Hace poco fue descubierta en el Museo del Prado, en Madrid, una copia de la Mona Lisa, de Leonardo da Vinci. Esta copia está lejos de ser la única en existencia. De hecho, hay millones de ellas. Pero la que descubrió la investigadora Ana González Mozo tiene una característica única: fue ‒o parece haber sido‒ hecha por alguien (anónimo o simplemente desconocido) que era contemporáneo del humanista y pintor renacentista y que trabajó a su lado. Por al lado quiero decir en el mismo taller: mientras da Vinci ejecutaba sus trazos, el copista los imitaba. Según los comentarios de Mozo y otros especialistas, la copia de El Prado es, pues, un instrumento invaluable para entender cómo el original, que se hospeda en el Louvre en París, adquirió su condición final.

Me disculpo por discordar pero a mí la copia es la que me interesa. Da Vinci pintó a su modelo femenino (tal parece Lisa Gherardini, esposa de Francesco del Giocondo) entre 1503 y 1506. El estatus de esa pintura es el de un clásico y asimismo el de una fuente inagotable de parodias que, ante un léxico negligentemente limitado como el nuestro, llamamos copias. Puedo asegurar sin temor a equivocarme que por su enigmática sonrisa, La Gioconda, de da Vinci, es la pintura más reproducida (imitada, duplicada, calcada, reproducida, pirateada) en la historia. El número total de multiplicaciones (en libros, cuadernos, rompecabezas, tarjetas postales, posters, camisetas, calzones, relojes, tasas de café…) es infinito. Nadie presta atención minuciosa a estas multiplicaciones porque, aunque nuestra civilización usa la copia como un mecanismo mercantil, es el original al que rendimos pleitesía. El original representa lo auténtico, lo legítimo, lo genuino. Es decir, lo sagrado en el arte: el punto de contacto entre el propio artista y el resto de los mortales. Sin embargo, según Mozo, la de El Prado no es una copia cualquiera; también es auténtica, legítima, genuina, sin bien no sagrada. Al grado que llamarla copia es un atropello. Quizás habría que describirla como otro original, o al menos ‒y a pesar del anacronismo nihilista‒ como una copia original. De todas formas, es una copia que no es sólo una copia.
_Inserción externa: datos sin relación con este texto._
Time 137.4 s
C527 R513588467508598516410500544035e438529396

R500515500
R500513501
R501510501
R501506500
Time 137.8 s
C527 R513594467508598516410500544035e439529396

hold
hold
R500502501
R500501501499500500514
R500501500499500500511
Su vínculo con el original es desafiante. Imaginemos en su taller a Da Vinci acompañado de este copista entre muchos otros. En la medida en que el pintor origina, el copista remeda; en todo caso, según Mozo, esa es la dirección del ejercicio artístico. Pero la realidad no tiene la obligación de ser ingenua. De allí que exista otra posibilidad mucho más factible: que el pintor origine para que el copista remede y que el pintor entonces remede para que el copista origine. Con esto quiero decir que en su Mona Lisa, Da Vinci seguramente copió ‒no pudo no copiar‒ ciertos elementos (el croquis, la delineación, una que otra pincelada) de la otra Mona Lisa que el copista derivaba de la original, de la primera. Siento que llamarla primera es así un mero atributo de la cronología, porque al fin de cuentas las dos Giocondas están asociadas de manera íntima, a grado tal que deberíamos llamarlas siamesas.
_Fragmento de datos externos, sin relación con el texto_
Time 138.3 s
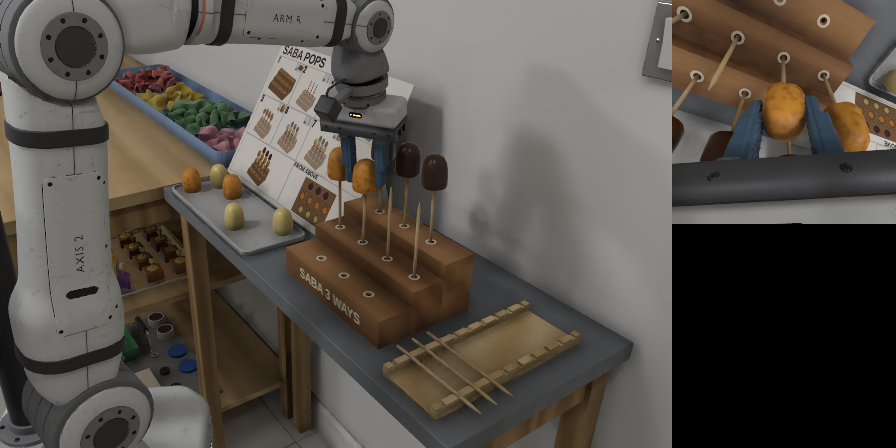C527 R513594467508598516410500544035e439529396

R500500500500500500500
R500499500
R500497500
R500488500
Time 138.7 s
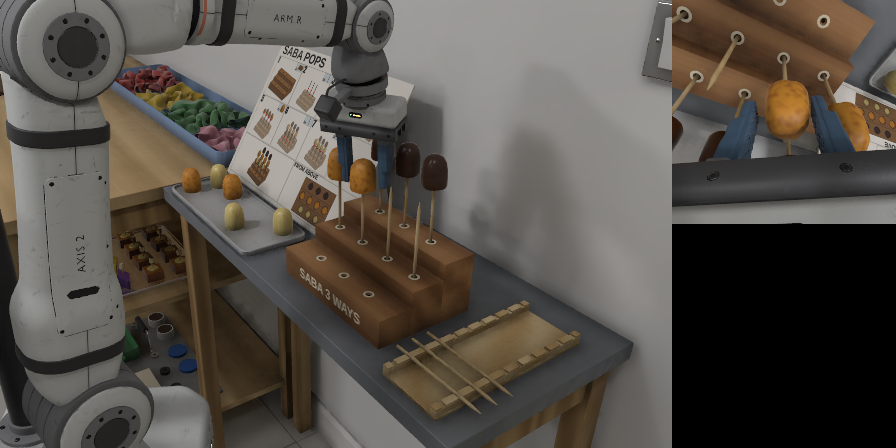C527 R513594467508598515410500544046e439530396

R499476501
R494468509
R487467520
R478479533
¿Por qué me inquieta tanto la existencia de una copia de la Mona Lisa que es casi un original? ¿Qué función tiene el arte de copiar en una época como ésta, afincada en el culto de la personalidad? ¿Por qué entendemos el plagio, la derivación y el hurto estético como un agravio cuando dependemos de ellos a diario? La respuesta a estas preguntas es sencilla: soñamos neciamente con ser individuales aunque sabemos que la individualidad es un sueño vano.